Ok, I have acquired a new DMM and have backprobed the 20 pin connector with the PSU plugged in but the computer NOT turned on. On the #9 pin I get a reading of 4.9 VDC. which from what I understand from others that is what I should read under those conditions. Unless I am mistaken, that exhonerates the PSU as the source of the problem. I understand that a faulty Motherboard or Ram stick might also be the cause of the problem. Short of buying new Ram, is there any way to trouble shoot it? How about the Motherboard; how can I trouble shoot that?
My next step, unless there is some shortcut, will be to disconnect everything as FlashDude suggests and try starting the computer.

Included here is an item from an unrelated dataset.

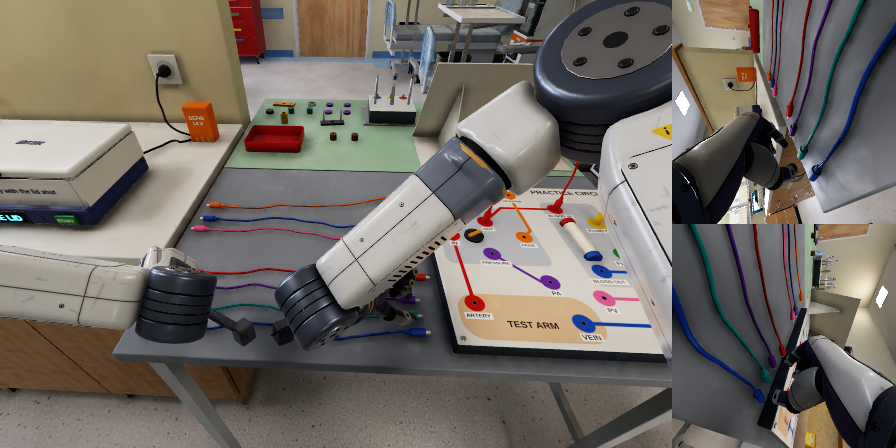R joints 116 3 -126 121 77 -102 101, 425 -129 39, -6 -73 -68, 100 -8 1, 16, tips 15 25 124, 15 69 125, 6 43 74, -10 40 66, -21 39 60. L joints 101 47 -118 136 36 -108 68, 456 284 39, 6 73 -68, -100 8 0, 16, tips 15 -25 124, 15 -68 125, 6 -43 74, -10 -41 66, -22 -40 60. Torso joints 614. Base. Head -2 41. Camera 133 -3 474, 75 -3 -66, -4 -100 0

When I said I tried to jumpstart the computer, what I did was to disconnect the on/off switch from pins # 6 and 8 on the "Front Panel Connector", and jump across them using the using the probe end of a disconnected test probe. It did not start the computer. fans, or anything else.
 
To further test the PSU and is really the only good way to test it. Unplug the power connector from the motherboard. Connect the green and black wires on the power connector with a paper clip or a piece of wire. If the power supply fan kicks in, the power supply is probably good and your problem is likely the motherboard. If the fan on the power supply remains still, you may just have a dead power supply.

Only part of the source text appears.